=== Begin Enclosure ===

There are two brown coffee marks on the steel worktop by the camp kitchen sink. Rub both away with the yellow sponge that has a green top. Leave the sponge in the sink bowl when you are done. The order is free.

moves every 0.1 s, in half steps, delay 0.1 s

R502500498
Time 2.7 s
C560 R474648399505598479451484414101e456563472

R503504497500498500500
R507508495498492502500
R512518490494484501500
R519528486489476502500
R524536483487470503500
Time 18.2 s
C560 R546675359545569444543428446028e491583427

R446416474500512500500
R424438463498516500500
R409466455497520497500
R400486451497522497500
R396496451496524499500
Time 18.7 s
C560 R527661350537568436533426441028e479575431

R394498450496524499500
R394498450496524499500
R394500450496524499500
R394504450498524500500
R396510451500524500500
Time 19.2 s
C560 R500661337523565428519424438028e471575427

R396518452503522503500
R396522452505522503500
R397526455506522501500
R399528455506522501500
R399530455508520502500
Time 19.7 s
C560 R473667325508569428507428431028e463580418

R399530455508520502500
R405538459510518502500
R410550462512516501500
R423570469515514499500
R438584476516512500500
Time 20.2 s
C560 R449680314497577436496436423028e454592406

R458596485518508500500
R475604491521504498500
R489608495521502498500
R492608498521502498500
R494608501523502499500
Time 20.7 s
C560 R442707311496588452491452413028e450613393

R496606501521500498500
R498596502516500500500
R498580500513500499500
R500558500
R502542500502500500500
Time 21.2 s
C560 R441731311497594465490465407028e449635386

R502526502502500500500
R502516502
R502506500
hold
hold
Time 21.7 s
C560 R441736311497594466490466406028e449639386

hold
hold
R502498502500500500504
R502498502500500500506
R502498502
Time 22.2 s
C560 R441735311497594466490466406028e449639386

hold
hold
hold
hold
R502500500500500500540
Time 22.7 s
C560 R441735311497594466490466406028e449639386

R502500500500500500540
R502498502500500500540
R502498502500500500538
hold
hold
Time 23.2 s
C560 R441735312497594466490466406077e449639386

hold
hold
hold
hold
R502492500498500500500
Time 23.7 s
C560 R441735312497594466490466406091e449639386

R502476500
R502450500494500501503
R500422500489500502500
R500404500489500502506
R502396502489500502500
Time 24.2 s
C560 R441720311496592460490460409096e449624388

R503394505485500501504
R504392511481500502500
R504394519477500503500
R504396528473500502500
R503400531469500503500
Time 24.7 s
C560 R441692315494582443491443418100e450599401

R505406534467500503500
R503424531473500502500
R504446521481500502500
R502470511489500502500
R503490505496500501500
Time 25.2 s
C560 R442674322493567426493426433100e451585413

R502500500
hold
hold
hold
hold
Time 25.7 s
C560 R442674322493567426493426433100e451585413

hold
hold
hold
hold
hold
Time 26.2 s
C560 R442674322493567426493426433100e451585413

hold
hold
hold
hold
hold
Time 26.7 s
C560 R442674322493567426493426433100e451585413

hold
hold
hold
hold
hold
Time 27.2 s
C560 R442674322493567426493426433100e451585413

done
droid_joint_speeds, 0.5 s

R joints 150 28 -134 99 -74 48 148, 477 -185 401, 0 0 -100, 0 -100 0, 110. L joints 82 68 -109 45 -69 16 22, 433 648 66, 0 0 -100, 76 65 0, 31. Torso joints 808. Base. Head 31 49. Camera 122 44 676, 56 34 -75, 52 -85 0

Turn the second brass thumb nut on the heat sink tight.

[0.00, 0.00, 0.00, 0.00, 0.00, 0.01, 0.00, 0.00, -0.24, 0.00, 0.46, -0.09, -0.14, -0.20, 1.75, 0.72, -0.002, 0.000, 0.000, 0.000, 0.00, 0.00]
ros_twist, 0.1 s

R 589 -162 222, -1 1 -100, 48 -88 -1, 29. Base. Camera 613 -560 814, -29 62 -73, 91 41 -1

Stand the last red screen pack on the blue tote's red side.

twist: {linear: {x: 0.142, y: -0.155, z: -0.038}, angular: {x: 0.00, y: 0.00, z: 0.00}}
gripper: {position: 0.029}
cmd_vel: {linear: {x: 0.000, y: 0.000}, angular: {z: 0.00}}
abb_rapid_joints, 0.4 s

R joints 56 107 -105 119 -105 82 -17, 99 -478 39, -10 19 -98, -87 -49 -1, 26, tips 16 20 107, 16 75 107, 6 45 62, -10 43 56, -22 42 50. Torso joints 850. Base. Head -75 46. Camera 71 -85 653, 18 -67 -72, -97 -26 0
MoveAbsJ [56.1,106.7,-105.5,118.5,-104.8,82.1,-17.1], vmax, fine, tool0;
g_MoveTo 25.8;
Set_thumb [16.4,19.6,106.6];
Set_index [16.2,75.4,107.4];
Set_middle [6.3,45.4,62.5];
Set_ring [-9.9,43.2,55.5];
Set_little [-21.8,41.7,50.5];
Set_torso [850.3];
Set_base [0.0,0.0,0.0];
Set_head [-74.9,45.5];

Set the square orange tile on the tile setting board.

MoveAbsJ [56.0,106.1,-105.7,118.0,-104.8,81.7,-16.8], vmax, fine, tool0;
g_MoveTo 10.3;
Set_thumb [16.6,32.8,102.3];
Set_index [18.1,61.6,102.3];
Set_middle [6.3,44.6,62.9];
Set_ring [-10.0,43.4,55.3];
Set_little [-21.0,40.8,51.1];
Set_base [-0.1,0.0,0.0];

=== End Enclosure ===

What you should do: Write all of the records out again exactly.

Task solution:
There are two brown coffee marks on the steel worktop by the camp kitchen sink. Rub both away with the yellow sponge that has a green top. Leave the sponge in the sink bowl when you are done. The order is free.

moves every 0.1 s, in half steps, delay 0.1 s

R502500498
Time 2.7 s
C560 R474648399505598479451484414101e456563472

R503504497500498500500
R507508495498492502500
R512518490494484501500
R519528486489476502500
R524536483487470503500
Time 18.2 s
C560 R546675359545569444543428446028e491583427

R446416474500512500500
R424438463498516500500
R409466455497520497500
R400486451497522497500
R396496451496524499500
Time 18.7 s
C560 R527661350537568436533426441028e479575431

R394498450496524499500
R394498450496524499500
R394500450496524499500
R394504450498524500500
R396510451500524500500
Time 19.2 s
C560 R500661337523565428519424438028e471575427

R396518452503522503500
R396522452505522503500
R397526455506522501500
R399528455506522501500
R399530455508520502500
Time 19.7 s
C560 R473667325508569428507428431028e463580418

R399530455508520502500
R405538459510518502500
R410550462512516501500
R423570469515514499500
R438584476516512500500
Time 20.2 s
C560 R449680314497577436496436423028e454592406

R458596485518508500500
R475604491521504498500
R489608495521502498500
R492608498521502498500
R494608501523502499500
Time 20.7 s
C560 R442707311496588452491452413028e450613393

R496606501521500498500
R498596502516500500500
R498580500513500499500
R500558500
R502542500502500500500
Time 21.2 s
C560 R441731311497594465490465407028e449635386

R502526502502500500500
R502516502
R502506500
hold
hold
Time 21.7 s
C560 R441736311497594466490466406028e449639386

hold
hold
R502498502500500500504
R502498502500500500506
R502498502
Time 22.2 s
C560 R441735311497594466490466406028e449639386

hold
hold
hold
hold
R502500500500500500540
Time 22.7 s
C560 R441735311497594466490466406028e449639386

R502500500500500500540
R502498502500500500540
R502498502500500500538
hold
hold
Time 23.2 s
C560 R441735312497594466490466406077e449639386

hold
hold
hold
hold
R502492500498500500500
Time 23.7 s
C560 R441735312497594466490466406091e449639386

R502476500
R502450500494500501503
R500422500489500502500
R500404500489500502506
R502396502489500502500
Time 24.2 s
C560 R441720311496592460490460409096e449624388

R503394505485500501504
R504392511481500502500
R504394519477500503500
R504396528473500502500
R503400531469500503500
Time 24.7 s
C560 R441692315494582443491443418100e450599401

R505406534467500503500
R503424531473500502500
R504446521481500502500
R502470511489500502500
R503490505496500501500
Time 25.2 s
C560 R442674322493567426493426433100e451585413

R502500500
hold
hold
hold
hold
Time 25.7 s
C560 R442674322493567426493426433100e451585413

hold
hold
hold
hold
hold
Time 26.2 s
C560 R442674322493567426493426433100e451585413

hold
hold
hold
hold
hold
Time 26.7 s
C560 R442674322493567426493426433100e451585413

hold
hold
hold
hold
hold
Time 27.2 s
C560 R442674322493567426493426433100e451585413

done
droid_joint_speeds, 0.5 s

R joints 150 28 -134 99 -74 48 148, 477 -185 401, 0 0 -100, 0 -100 0, 110. L joints 82 68 -109 45 -69 16 22, 433 648 66, 0 0 -100, 76 65 0, 31. Torso joints 808. Base. Head 31 49. Camera 122 44 676, 56 34 -75, 52 -85 0

Turn the second brass thumb nut on the heat sink tight.

[0.00, 0.00, 0.00, 0.00, 0.00, 0.01, 0.00, 0.00, -0.24, 0.00, 0.46, -0.09, -0.14, -0.20, 1.75, 0.72, -0.002, 0.000, 0.000, 0.000, 0.00, 0.00]
ros_twist, 0.1 s

R 589 -162 222, -1 1 -100, 48 -88 -1, 29. Base. Camera 613 -560 814, -29 62 -73, 91 41 -1

Stand the last red screen pack on the blue tote's red side.

twist: {linear: {x: 0.142, y: -0.155, z: -0.038}, angular: {x: 0.00, y: 0.00, z: 0.00}}
gripper: {position: 0.029}
cmd_vel: {linear: {x: 0.000, y: 0.000}, angular: {z: 0.00}}
abb_rapid_joints, 0.4 s

R joints 56 107 -105 119 -105 82 -17, 99 -478 39, -10 19 -98, -87 -49 -1, 26, tips 16 20 107, 16 75 107, 6 45 62, -10 43 56, -22 42 50. Torso joints 850. Base. Head -75 46. Camera 71 -85 653, 18 -67 -72, -97 -26 0
MoveAbsJ [56.1,106.7,-105.5,118.5,-104.8,82.1,-17.1], vmax, fine, tool0;
g_MoveTo 25.8;
Set_thumb [16.4,19.6,106.6];
Set_index [16.2,75.4,107.4];
Set_middle [6.3,45.4,62.5];
Set_ring [-9.9,43.2,55.5];
Set_little [-21.8,41.7,50.5];
Set_torso [850.3];
Set_base [0.0,0.0,0.0];
Set_head [-74.9,45.5];

Set the square orange tile on the tile setting board.

MoveAbsJ [56.0,106.1,-105.7,118.0,-104.8,81.7,-16.8], vmax, fine, tool0;
g_MoveTo 10.3;
Set_thumb [16.6,32.8,102.3];
Set_index [18.1,61.6,102.3];
Set_middle [6.3,44.6,62.9];
Set_ring [-10.0,43.4,55.3];
Set_little [-21.0,40.8,51.1];
Set_base [-0.1,0.0,0.0];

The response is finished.